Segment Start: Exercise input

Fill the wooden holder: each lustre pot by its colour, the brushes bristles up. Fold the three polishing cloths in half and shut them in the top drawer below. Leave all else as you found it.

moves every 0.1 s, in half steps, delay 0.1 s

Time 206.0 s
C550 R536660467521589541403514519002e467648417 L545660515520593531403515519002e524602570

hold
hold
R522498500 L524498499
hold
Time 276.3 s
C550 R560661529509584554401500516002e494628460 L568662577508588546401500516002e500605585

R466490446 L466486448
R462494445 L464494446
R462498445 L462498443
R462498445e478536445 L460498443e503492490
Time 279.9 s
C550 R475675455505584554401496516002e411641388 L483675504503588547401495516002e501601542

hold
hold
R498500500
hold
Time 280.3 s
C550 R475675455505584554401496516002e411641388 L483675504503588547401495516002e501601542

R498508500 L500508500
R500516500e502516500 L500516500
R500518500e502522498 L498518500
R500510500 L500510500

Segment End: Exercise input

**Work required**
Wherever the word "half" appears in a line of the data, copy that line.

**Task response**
Fill the wooden holder: each lustre pot by its colour, the brushes bristles up. Fold the three polishing cloths in half and shut them in the top drawer below. Leave all else as you found it.
moves every 0.1 s, in half steps, delay 0.1 s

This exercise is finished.